Oh, 2018. The year of becoming untangled. Of finally being free from the lingering emotional mess of 2016. The one that began in 2014–the same year, unrelated, as the opening of Rise. (Or is it unrelated? Because everything is connected and happens for a purpose, right?) The groundswell of 2014, that would become the earthquake of 2016, that would change the landscape of my internal world, and as a result my external world, forever. Since 2016, life has been the hard-work-process of healing. Of becoming whole–more whole than ever before.

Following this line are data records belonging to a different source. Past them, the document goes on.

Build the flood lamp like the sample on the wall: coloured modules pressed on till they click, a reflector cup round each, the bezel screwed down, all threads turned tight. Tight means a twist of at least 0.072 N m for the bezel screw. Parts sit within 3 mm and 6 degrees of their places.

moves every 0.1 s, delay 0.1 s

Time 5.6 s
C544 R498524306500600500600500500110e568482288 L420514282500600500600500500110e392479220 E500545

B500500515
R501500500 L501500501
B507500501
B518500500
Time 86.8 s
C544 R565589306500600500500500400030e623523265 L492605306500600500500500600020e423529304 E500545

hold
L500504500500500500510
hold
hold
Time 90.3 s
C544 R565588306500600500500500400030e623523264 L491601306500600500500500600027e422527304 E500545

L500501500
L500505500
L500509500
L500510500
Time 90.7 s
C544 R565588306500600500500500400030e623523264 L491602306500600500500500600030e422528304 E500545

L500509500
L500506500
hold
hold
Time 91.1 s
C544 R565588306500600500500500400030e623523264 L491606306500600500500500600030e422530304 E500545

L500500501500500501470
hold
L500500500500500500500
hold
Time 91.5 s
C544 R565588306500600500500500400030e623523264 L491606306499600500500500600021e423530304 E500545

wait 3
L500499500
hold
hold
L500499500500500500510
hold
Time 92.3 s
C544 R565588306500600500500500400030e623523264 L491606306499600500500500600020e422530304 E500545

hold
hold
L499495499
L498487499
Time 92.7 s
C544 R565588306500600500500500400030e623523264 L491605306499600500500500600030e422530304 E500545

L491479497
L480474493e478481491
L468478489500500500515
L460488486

But 2018. After 2 years under the water, this nymph broke free as the dragonfly that only time and transformation can produce. I wrote these words 1 year ago: “If someone would have told my 10-years-ago self that she’d be who she is today, she would have had a good, nervous belly laugh at you. I was awesome like that 10 years ago. No career assessment would have advised me down the path of yoga teacher. Ever. Teaching yoga found me. Many days I still wonder how I got here. And then I read this, “The word ‘educator’ comes from the Latin verb educere, which means to lead forth or draw out. The Latin term was used by midwives, with the meaning, “to be present at the birth of.” [From Baron] I learned that teaching yoga is first and foremost about drawing forth that which is already in a student.” I’m in no way perfect at this but THIS is why I do it. This is what’s bigger than all fears and insecurities, all quirks and awkwardness, to see new life—something already inside waiting to be birthed—from myself or just 1 student makes it all make sense. If witnessing that miracle stirs any part of you, step into it. Start here. First the birth of your own soul while learning to bring forth that of others.”
So 2018 has been the year of births. Chronologically, beginning with maybe what most wouldn’t think of a birth but it became a birth delivered through fire when the death of 2 grandparents (and 2 cats) sent my 7-year-old daughter into a very dark place filled with anxiety and depression. But truth and love, persistence and patience, delivered her (and me) into a dimension of understanding about the effects of stress on the mind and soul. This trial removed slivers of judgement I might have held if not for moving through that season. For her, for my husband, and for myself, a birth of wisdom and perspective.
We witnessed and mid-wived the birth of a new business as we walked alongside and coached a sweet friend in whom possesses a gift that needed shared with the world. Welcome, Vines Bakery! We’re so proud of all you’ve accomplished!
I didn’t know it was in me, but I moved through a giant fear and birthed a successful United Way Campaign, public speaking (ish) and all! An expanded perspective of how blessed we are to live in such a generous town AND how much work there is yet to do.
I delivered my first graduating class of yoga teachers after lead teaching my own 200 hour yoga teacher training program.
I have cultivated, invited, accepted, and loved on a tribe of instructors whom I deeply trust and who have allowed me to be delivered into a new role of leading Rise forward. While taking a sabbatical from instructing group classes, I am rebuilding our foundation. One on which to begin the birthing process of everything in store for Rise in 2019 and beyond. So. Many. New. Births. Ideas born to grow upon, to usher into this world. To manifest from mind to matter.
There are more. I could go on and on, but Re-Birth was the theme of 2018. Un-bound. Expanding. Free.
Because after trial, after fire, after you’ve come up for air–This is when the universe opens up to you and sets your feet upon new paths. When vision becomes seeing what was unseen before. Knowing what was unknown before. And doing what has yet to be done. THAT is what we’re coming for, 2019.